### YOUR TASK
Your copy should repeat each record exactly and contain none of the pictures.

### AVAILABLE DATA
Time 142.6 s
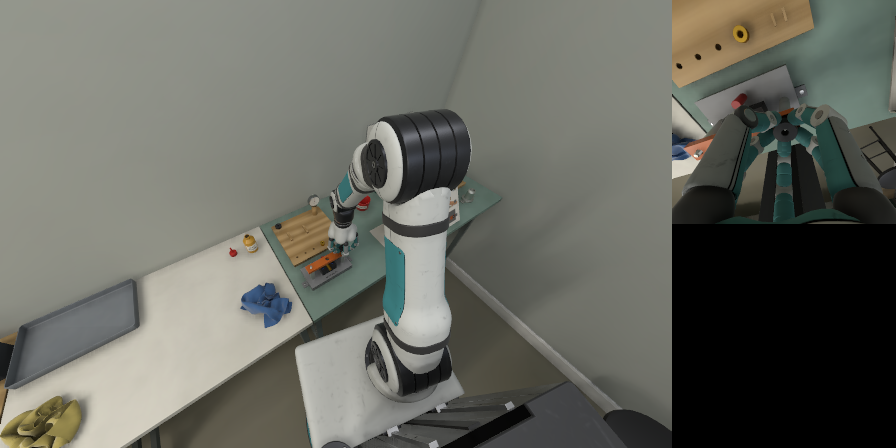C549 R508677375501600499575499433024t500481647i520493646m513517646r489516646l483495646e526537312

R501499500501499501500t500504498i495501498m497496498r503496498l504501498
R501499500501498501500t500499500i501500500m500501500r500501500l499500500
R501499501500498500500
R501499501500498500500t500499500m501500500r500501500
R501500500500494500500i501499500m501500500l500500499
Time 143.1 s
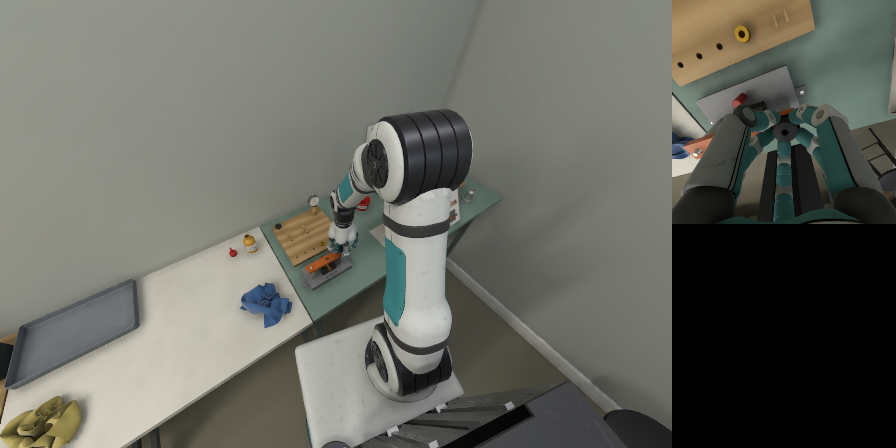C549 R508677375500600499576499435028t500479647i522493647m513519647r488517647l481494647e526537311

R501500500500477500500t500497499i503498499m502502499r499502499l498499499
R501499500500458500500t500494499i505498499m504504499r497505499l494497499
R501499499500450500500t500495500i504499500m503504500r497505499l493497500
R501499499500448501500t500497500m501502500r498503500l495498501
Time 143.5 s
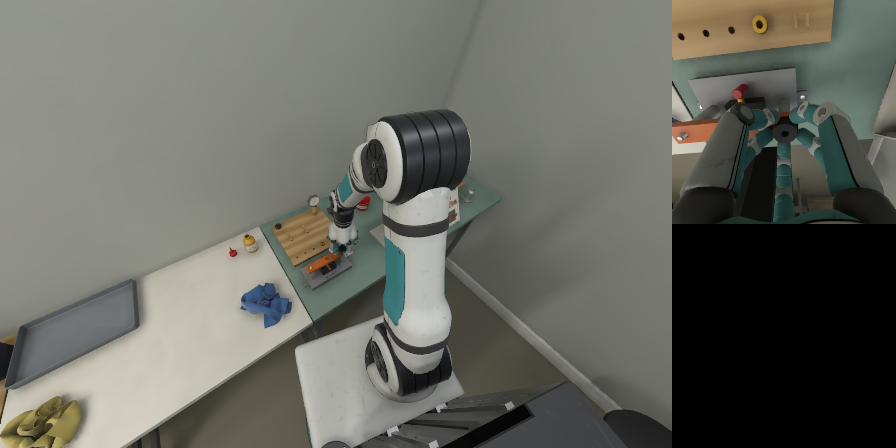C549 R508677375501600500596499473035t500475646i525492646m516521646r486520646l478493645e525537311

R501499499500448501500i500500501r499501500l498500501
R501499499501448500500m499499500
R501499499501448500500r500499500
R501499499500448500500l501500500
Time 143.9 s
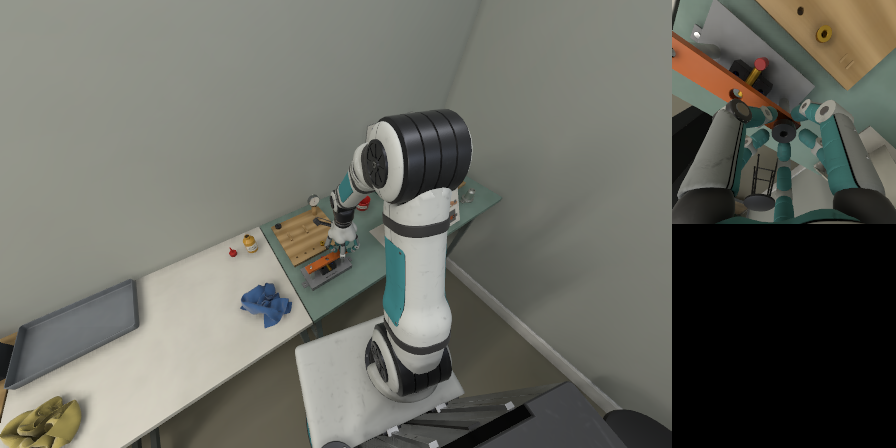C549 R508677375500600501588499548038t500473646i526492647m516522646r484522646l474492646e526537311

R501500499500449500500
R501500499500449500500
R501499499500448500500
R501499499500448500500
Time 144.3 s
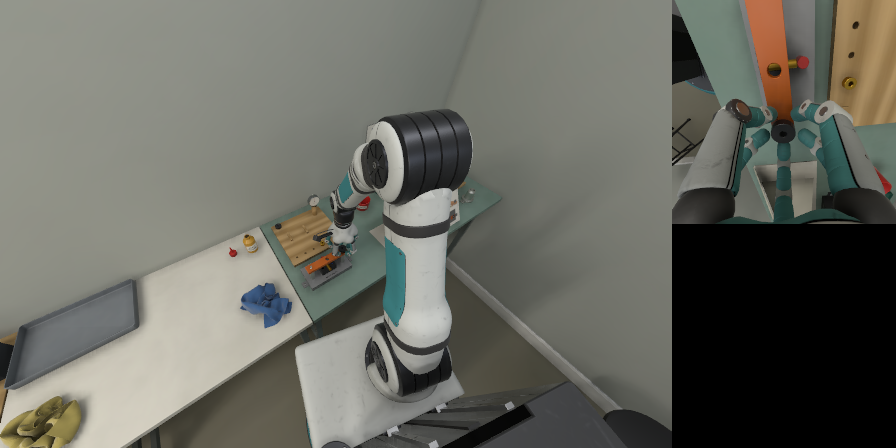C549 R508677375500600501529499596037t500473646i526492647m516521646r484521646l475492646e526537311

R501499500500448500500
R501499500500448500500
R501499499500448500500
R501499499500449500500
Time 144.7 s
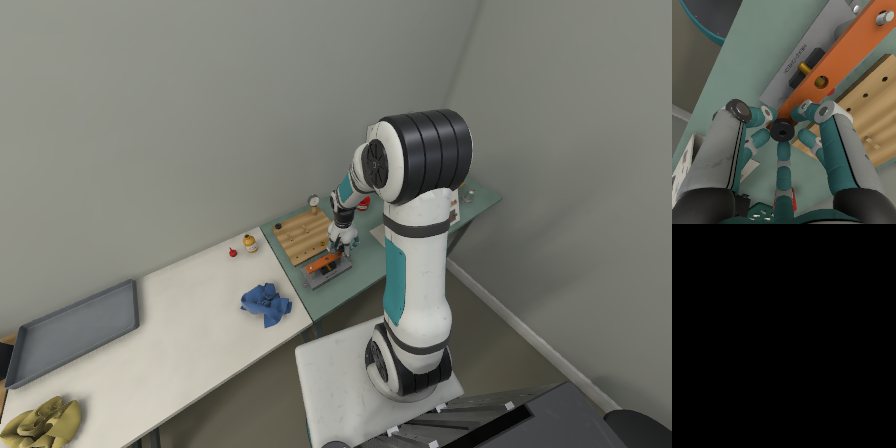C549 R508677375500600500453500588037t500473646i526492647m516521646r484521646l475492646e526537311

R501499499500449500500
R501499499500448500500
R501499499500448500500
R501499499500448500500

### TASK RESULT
Time 142.6 s
C549 R508677375501600499575499433024t500481647i520493646m513517646r489516646l483495646e526537312

R501499500501499501500t500504498i495501498m497496498r503496498l504501498
R501499500501498501500t500499500i501500500m500501500r500501500l499500500
R501499501500498500500
R501499501500498500500t500499500m501500500r500501500
R501500500500494500500i501499500m501500500l500500499
Time 143.1 s
C549 R508677375500600499576499435028t500479647i522493647m513519647r488517647l481494647e526537311

R501500500500477500500t500497499i503498499m502502499r499502499l498499499
R501499500500458500500t500494499i505498499m504504499r497505499l494497499
R501499499500450500500t500495500i504499500m503504500r497505499l493497500
R501499499500448501500t500497500m501502500r498503500l495498501
Time 143.5 s
C549 R508677375501600500596499473035t500475646i525492646m516521646r486520646l478493645e525537311

R501499499500448501500i500500501r499501500l498500501
R501499499501448500500m499499500
R501499499501448500500r500499500
R501499499500448500500l501500500
Time 143.9 s
C549 R508677375500600501588499548038t500473646i526492647m516522646r484522646l474492646e526537311

R501500499500449500500
R501500499500449500500
R501499499500448500500
R501499499500448500500
Time 144.3 s
C549 R508677375500600501529499596037t500473646i526492647m516521646r484521646l475492646e526537311

R501499500500448500500
R501499500500448500500
R501499499500448500500
R501499499500449500500
Time 144.7 s
C549 R508677375500600500453500588037t500473646i526492647m516521646r484521646l475492646e526537311

R501499499500449500500
R501499499500448500500
R501499499500448500500
R501499499500448500500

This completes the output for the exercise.